Die Gruppe Carters wurde vom State Department sowie den Geheimdiensten OSS und FBI mit großem Misstrauen und als Konkurrenz betrachtet, bekam aber stets die Rückendeckung Roosevelts.

Nach dem Zweiten Weltkrieg

1945 schlug Carter Roosevelts Nachfolger Harry S. Truman die Fortsetzung seiner Tätigkeit vor. Dieser lehnte den Vorschlag ab, nahm Carter aber in den Kreis seiner Redenschreiber auf. 1948 schied Carter aus den Diensten des Weißen Hauses aus. 1950 übernahm er die Leitung der Abteilung für Öffentlichkeitsarbeit des Staates New York.
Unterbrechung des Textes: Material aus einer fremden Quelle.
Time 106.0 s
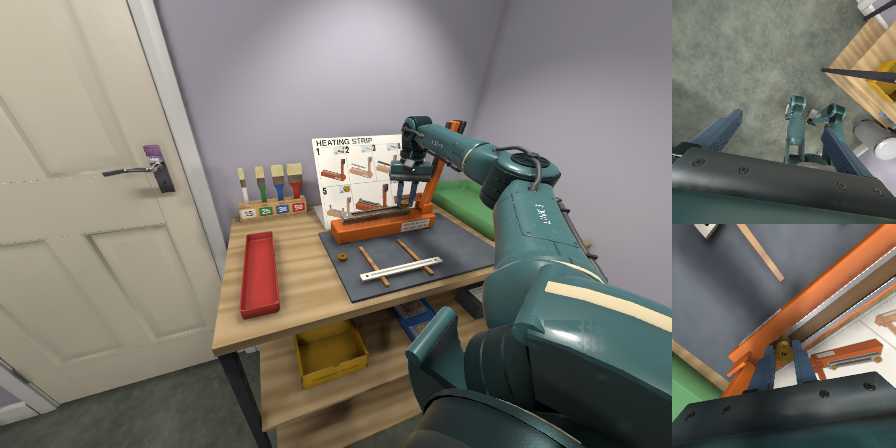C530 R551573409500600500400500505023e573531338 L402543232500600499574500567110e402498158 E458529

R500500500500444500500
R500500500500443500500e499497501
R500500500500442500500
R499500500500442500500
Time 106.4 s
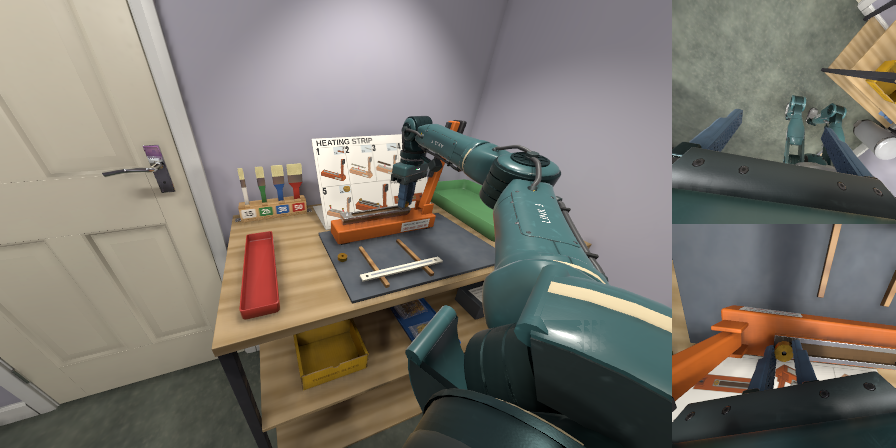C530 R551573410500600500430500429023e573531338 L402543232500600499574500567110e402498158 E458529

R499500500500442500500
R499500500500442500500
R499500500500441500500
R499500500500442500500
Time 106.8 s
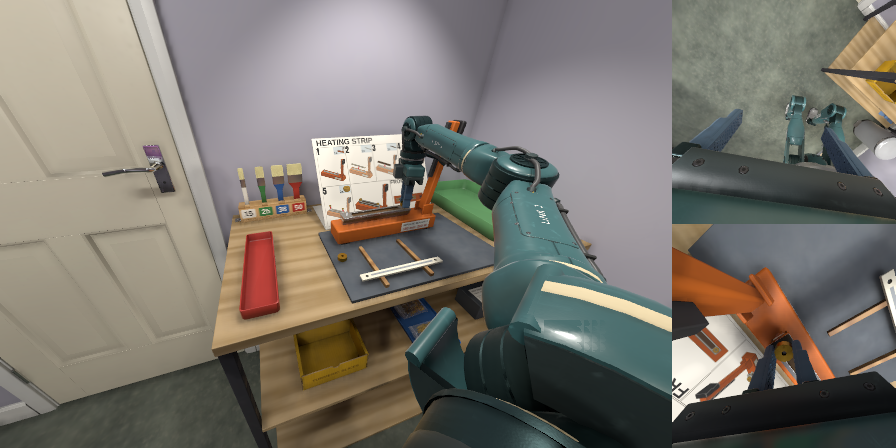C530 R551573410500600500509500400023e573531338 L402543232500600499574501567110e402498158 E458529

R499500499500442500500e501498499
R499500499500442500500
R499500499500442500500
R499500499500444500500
1952 wurde Carter von der Madden-Kommission, dem Untersuchungsausschuss des US-Kongresses zum Massaker von Katyn, befragt. Er legte dar, dass es im Weißen Haus unter Roosevelt kein Interesse an der Version von der sowjetischen Täterschaft gegeben habe.

Literatur

  • Matthieu Durand: L’« observateur » officieux : John Franklin Carter et son réseau de renseignement au service du président Roosevelt de 1941 à 1945. Québec 2010.

Einzelnachweise

  1. The New York Times Book Review, 1937 vol. 2, S. XXXIX.
  2. Science Fiction and Fantasy Literature, vol. I. A Checklist 1700–1974, S. 195.
  3. biografische Angaben, so weit nicht anders angegeben, laut: Inventory of the John Franklin Carter papers, 1902–1979 University of Wyoming. American Heritage Center, 2011
  4. Joseph E. Persico: Roosevelt’s Secret War. FDR and World War II Espionage. New York 2002, S. 56.
  5. David Pietrusza: 1932: The Rise of Hitler and FDR. Two Tales of Politics, Betrayal, and Unlikely Destiny. Lanham, MD 2016, S. 290
  6. Current Biography New York 1941, S. 308.
  7. Joseph E. Persico: Roosevelt’s Secret War. FDR and World War II Espionage. New York 2002, S. 57.
  8. Joseph E. Persico: Roosevelt’s Secret War. FDR and World War II Espionage. New York 2002, S. 219.
  9. Matthieu Durand: L’« observateur » officieux : John Franklin Carter et son réseau de renseignement au service du président Roosevelt de 1941 à 1945. Québec 2010, S. 163–164.
  10. John N. Crocker: Roosevelt’s Road to Russia. Chicago 1959, S. 247.
  11. Matthieu Durand: L’« observateur » officieux : John Franklin Carter et son réseau de renseignement au service du président Roosevelt de 1941 à 1945. Québec 2010, S. 172–173.
  12. The Katyn Forest Massacre. US Government Printing Office. Washington 1952, vol. VII, S. 2248.
  13. Joseph E. Persico: Roosevelt’s Secret War. FDR and World War II Espionage. New York 2002, S. 444.
  14. Joseph E. Persico: Roosevelt’s Secret War. FDR and World War II Espionage. New York 2002, S. 444.
  15. The Katyn Forest Massacre. US Government Printing Office. Washington 1952, vol. VII, S. 2246–2251.